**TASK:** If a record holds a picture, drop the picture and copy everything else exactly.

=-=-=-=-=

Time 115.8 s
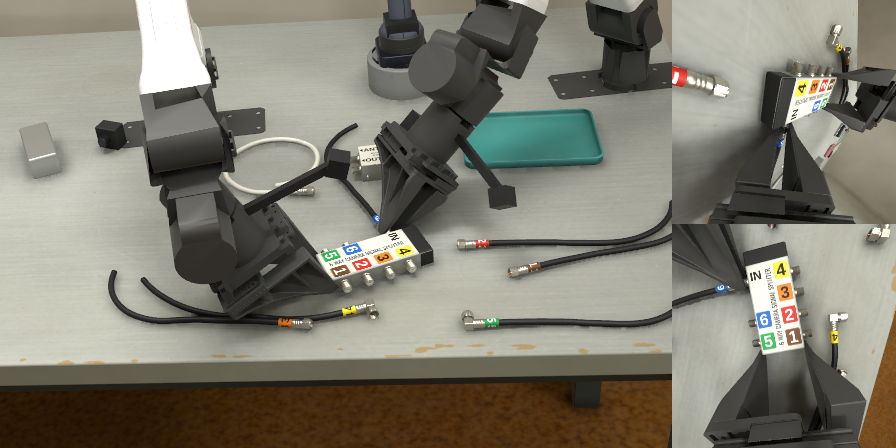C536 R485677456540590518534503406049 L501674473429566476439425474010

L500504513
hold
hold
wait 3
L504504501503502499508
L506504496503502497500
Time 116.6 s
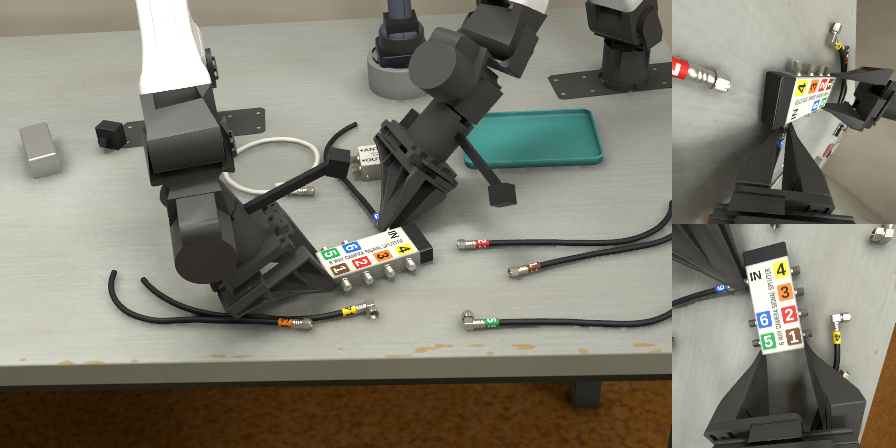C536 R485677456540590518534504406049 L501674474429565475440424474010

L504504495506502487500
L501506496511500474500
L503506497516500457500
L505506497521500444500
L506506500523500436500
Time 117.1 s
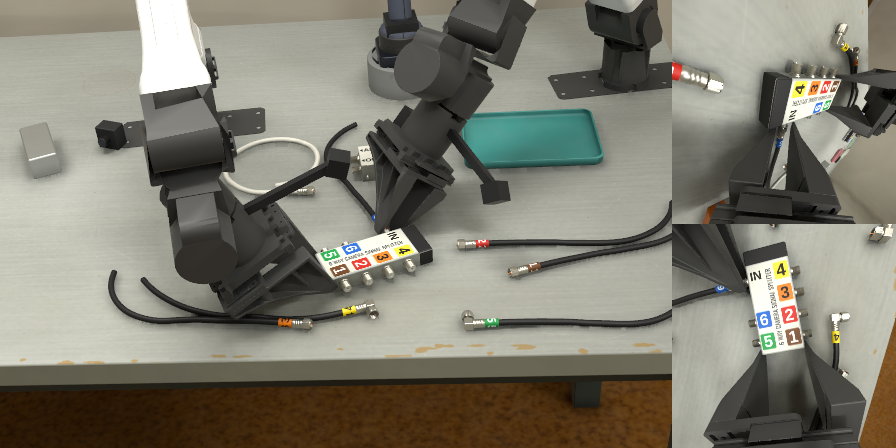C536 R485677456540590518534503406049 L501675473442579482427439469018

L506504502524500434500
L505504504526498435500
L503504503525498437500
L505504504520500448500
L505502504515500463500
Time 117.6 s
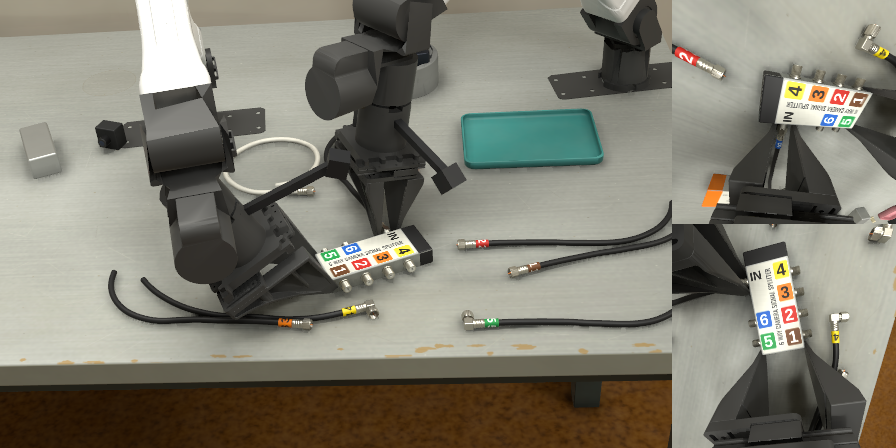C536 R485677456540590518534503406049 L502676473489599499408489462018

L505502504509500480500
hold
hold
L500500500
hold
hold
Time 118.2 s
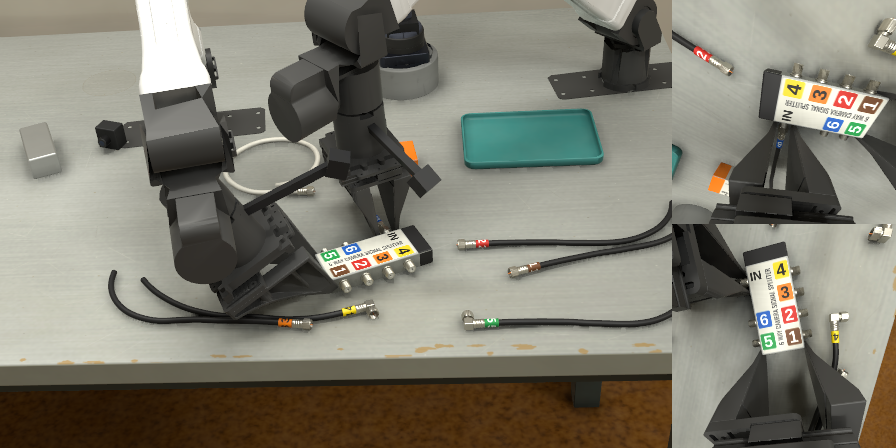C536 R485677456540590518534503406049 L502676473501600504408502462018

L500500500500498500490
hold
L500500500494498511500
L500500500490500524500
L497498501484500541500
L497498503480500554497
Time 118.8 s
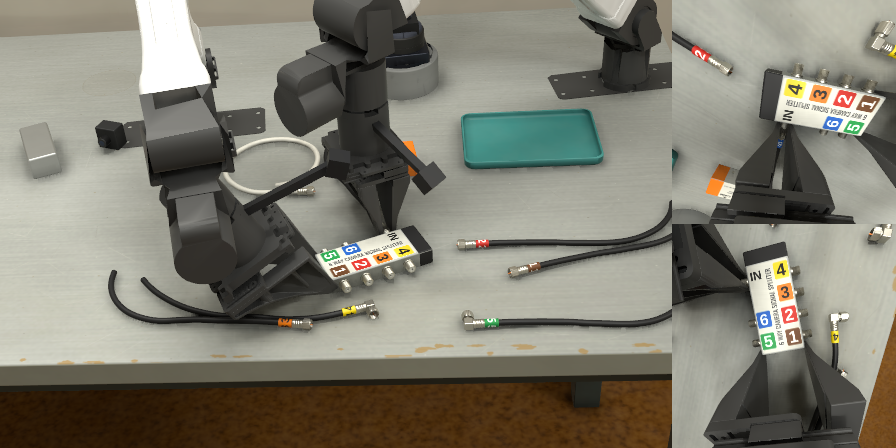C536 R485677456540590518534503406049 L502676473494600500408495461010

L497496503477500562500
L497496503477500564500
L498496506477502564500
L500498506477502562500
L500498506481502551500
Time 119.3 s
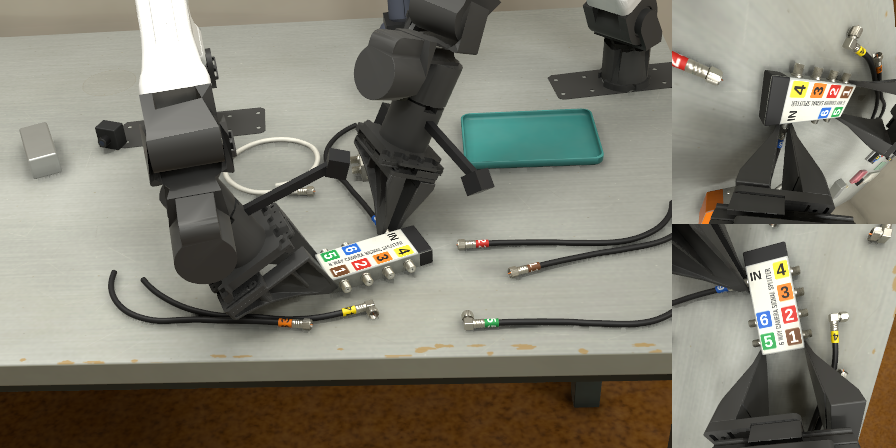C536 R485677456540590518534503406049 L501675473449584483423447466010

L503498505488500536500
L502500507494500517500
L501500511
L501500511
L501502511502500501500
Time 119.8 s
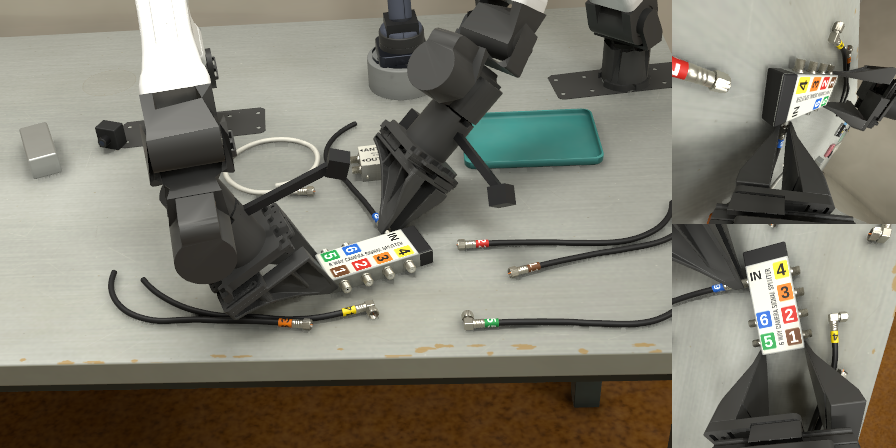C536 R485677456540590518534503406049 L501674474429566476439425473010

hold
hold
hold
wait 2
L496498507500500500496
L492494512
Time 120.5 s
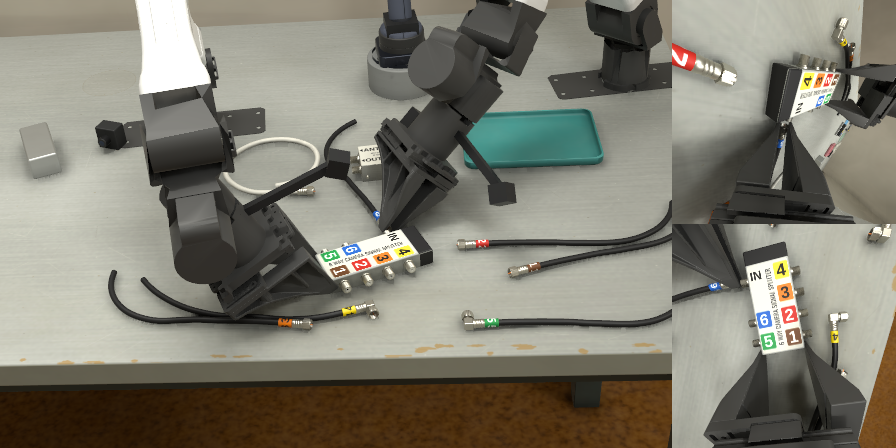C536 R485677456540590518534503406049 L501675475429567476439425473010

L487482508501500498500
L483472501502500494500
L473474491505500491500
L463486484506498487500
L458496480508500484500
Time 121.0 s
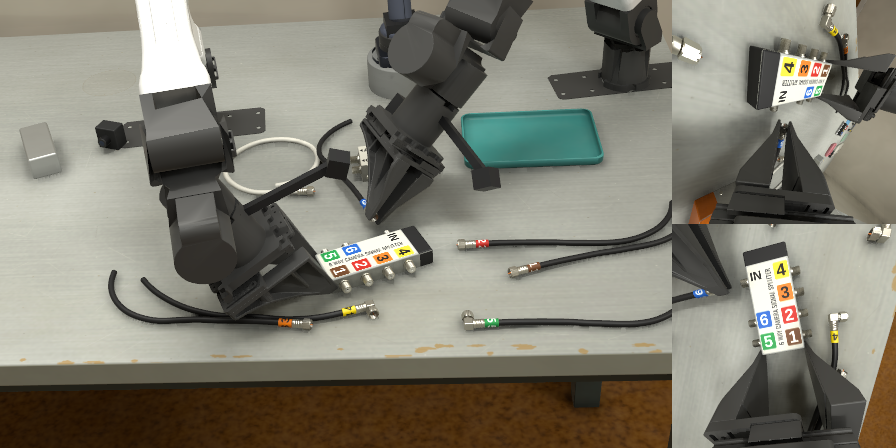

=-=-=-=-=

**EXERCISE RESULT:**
Time 115.8 s
C536 R485677456540590518534503406049 L501674473429566476439425474010

L500504513
hold
hold
wait 3
L504504501503502499508
L506504496503502497500
Time 116.6 s
C536 R485677456540590518534504406049 L501674474429565475440424474010

L504504495506502487500
L501506496511500474500
L503506497516500457500
L505506497521500444500
L506506500523500436500
Time 117.1 s
C536 R485677456540590518534503406049 L501675473442579482427439469018

L506504502524500434500
L505504504526498435500
L503504503525498437500
L505504504520500448500
L505502504515500463500
Time 117.6 s
C536 R485677456540590518534503406049 L502676473489599499408489462018

L505502504509500480500
hold
hold
L500500500
hold
hold
Time 118.2 s
C536 R485677456540590518534503406049 L502676473501600504408502462018

L500500500500498500490
hold
L500500500494498511500
L500500500490500524500
L497498501484500541500
L497498503480500554497
Time 118.8 s
C536 R485677456540590518534503406049 L502676473494600500408495461010

L497496503477500562500
L497496503477500564500
L498496506477502564500
L500498506477502562500
L500498506481502551500
Time 119.3 s
C536 R485677456540590518534503406049 L501675473449584483423447466010

L503498505488500536500
L502500507494500517500
L501500511
L501500511
L501502511502500501500
Time 119.8 s
C536 R485677456540590518534503406049 L501674474429566476439425473010

hold
hold
hold
wait 2
L496498507500500500496
L492494512
Time 120.5 s
C536 R485677456540590518534503406049 L501675475429567476439425473010

L487482508501500498500
L483472501502500494500
L473474491505500491500
L463486484506498487500
L458496480508500484500
Time 121.0 s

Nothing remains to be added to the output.